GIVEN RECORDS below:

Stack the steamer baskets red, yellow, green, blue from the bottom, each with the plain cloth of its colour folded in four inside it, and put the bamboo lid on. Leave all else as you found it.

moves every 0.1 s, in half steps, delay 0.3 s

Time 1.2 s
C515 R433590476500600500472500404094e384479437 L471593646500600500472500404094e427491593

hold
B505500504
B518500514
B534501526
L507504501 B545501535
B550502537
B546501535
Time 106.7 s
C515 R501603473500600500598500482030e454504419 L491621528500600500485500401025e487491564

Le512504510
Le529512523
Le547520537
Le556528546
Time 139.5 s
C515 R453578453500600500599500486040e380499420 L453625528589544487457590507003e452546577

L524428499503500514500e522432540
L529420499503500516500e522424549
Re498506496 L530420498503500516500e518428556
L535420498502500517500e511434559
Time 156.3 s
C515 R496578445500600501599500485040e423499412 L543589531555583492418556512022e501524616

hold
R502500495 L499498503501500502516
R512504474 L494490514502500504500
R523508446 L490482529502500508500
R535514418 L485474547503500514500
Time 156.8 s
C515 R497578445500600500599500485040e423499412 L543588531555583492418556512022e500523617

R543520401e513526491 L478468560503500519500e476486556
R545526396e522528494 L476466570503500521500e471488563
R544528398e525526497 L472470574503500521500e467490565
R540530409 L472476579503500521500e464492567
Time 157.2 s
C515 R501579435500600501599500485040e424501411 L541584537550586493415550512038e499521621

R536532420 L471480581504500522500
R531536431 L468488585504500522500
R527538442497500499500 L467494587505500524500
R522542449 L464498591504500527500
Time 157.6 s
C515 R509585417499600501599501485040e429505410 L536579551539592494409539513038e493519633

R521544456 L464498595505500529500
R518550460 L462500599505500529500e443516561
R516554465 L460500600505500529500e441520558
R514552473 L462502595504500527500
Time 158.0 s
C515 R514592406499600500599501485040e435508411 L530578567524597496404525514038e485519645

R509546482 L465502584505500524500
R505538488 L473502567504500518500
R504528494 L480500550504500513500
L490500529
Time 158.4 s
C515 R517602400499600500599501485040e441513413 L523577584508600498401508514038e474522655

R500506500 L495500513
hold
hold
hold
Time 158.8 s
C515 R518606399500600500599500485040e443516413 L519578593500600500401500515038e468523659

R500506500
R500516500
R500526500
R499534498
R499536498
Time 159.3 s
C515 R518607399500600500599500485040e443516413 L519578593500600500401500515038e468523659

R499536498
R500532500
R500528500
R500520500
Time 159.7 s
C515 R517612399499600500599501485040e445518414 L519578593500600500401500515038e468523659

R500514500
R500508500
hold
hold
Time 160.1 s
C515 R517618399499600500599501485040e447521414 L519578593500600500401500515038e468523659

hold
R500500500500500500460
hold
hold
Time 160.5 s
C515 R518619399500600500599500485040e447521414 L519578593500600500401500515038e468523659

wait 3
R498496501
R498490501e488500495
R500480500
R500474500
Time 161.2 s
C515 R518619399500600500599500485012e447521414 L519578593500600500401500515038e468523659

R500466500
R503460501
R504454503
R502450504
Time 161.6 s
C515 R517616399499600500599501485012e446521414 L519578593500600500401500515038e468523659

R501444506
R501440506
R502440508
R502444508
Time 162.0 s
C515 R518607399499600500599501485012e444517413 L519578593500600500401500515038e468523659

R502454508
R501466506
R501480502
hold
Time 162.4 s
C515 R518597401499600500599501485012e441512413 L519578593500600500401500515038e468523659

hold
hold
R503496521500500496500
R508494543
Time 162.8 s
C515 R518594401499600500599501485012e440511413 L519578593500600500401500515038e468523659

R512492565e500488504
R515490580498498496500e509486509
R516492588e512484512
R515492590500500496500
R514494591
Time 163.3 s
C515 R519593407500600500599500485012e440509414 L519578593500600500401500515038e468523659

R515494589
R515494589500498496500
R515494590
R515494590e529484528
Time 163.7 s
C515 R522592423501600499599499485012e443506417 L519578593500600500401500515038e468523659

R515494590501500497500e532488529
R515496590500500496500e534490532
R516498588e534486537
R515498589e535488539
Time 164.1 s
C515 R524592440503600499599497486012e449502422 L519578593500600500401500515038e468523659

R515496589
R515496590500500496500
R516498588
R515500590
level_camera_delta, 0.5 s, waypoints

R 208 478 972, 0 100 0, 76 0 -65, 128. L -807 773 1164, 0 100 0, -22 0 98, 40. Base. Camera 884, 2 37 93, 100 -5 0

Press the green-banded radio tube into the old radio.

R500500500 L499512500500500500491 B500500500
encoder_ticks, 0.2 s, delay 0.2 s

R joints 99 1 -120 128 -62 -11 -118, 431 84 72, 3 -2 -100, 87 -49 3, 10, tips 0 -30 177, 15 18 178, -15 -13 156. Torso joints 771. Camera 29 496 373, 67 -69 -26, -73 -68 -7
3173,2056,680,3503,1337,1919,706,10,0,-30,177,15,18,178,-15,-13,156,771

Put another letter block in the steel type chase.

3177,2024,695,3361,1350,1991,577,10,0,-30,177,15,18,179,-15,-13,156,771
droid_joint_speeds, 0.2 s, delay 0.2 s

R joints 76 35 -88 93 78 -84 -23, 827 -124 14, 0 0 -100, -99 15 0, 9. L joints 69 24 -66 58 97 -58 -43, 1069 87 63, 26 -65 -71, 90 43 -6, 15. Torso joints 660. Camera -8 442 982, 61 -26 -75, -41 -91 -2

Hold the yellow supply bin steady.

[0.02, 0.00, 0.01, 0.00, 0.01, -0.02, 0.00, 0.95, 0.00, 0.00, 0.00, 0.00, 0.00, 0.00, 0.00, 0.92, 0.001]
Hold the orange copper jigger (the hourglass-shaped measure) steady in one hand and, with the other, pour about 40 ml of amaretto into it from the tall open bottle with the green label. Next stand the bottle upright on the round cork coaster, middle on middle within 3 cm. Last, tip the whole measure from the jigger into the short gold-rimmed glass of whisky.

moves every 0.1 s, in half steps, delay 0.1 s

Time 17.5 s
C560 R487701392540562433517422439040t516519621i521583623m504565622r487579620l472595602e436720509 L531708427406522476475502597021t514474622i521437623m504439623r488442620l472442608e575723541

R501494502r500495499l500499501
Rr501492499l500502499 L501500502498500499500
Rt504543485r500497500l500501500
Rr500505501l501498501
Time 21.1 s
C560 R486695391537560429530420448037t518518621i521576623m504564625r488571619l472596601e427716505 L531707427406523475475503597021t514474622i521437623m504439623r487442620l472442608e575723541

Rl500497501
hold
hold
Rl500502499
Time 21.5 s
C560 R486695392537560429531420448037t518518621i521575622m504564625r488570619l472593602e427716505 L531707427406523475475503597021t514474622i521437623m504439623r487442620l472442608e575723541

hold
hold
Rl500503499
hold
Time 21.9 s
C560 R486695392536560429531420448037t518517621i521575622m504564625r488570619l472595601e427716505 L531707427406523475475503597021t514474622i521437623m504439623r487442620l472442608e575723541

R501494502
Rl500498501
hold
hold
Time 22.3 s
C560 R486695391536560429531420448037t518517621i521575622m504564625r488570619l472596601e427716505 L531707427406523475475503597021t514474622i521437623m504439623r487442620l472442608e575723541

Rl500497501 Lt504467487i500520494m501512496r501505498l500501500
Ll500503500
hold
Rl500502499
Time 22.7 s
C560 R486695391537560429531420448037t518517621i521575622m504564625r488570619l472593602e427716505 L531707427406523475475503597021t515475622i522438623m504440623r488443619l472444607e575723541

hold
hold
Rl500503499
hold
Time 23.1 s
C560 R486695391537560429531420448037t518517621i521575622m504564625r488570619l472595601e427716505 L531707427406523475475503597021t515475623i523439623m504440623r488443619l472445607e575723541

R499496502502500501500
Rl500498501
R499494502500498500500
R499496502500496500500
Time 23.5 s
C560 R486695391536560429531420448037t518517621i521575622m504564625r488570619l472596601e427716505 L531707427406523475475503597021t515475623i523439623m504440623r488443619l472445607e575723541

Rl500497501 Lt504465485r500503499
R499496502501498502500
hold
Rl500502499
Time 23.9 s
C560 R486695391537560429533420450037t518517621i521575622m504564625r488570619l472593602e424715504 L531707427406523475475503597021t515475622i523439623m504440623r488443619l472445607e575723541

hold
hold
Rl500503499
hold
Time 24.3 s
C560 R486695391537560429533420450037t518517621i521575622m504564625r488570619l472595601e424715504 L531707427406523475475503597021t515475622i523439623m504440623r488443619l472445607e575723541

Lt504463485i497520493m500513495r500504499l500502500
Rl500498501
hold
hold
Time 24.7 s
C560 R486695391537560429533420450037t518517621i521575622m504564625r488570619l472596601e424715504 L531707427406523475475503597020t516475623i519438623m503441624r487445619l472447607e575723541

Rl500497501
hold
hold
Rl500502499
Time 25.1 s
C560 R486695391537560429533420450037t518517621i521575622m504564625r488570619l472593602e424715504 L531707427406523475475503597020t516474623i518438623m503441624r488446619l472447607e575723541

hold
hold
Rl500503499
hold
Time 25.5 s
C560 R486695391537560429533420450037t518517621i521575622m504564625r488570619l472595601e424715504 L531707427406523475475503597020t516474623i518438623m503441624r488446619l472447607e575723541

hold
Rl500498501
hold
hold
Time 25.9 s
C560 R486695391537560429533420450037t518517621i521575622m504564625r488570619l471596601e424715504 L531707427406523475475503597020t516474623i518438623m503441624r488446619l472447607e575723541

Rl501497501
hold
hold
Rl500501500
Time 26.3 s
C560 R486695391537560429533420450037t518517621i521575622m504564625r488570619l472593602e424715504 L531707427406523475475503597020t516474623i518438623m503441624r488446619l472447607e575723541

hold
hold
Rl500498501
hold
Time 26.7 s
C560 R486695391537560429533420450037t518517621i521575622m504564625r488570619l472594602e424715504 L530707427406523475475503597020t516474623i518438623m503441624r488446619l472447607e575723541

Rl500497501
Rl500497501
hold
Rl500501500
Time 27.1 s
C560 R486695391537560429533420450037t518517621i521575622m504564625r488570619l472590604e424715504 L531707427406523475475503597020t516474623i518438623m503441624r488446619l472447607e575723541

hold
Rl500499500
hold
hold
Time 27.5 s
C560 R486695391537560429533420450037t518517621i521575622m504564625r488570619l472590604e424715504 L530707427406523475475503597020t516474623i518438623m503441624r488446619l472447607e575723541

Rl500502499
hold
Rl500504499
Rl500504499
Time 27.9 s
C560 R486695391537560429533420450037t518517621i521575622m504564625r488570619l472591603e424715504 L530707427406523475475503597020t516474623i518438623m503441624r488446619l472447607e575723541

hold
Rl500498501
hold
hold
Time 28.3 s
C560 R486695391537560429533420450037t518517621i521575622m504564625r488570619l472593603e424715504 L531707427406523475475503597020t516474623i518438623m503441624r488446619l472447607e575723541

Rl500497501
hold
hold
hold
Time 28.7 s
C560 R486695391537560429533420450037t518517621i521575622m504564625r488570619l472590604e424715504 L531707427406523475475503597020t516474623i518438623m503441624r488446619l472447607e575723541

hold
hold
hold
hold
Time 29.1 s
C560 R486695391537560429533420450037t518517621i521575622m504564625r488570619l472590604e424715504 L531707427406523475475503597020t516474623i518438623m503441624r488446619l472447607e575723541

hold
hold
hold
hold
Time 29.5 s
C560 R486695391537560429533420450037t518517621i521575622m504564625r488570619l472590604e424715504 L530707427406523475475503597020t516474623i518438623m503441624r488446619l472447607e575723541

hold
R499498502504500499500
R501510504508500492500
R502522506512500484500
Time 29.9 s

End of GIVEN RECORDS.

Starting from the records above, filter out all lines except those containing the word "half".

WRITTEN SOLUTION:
moves every 0.1 s, in half steps, delay 0.3 s
moves every 0.1 s, in half steps, delay 0.1 s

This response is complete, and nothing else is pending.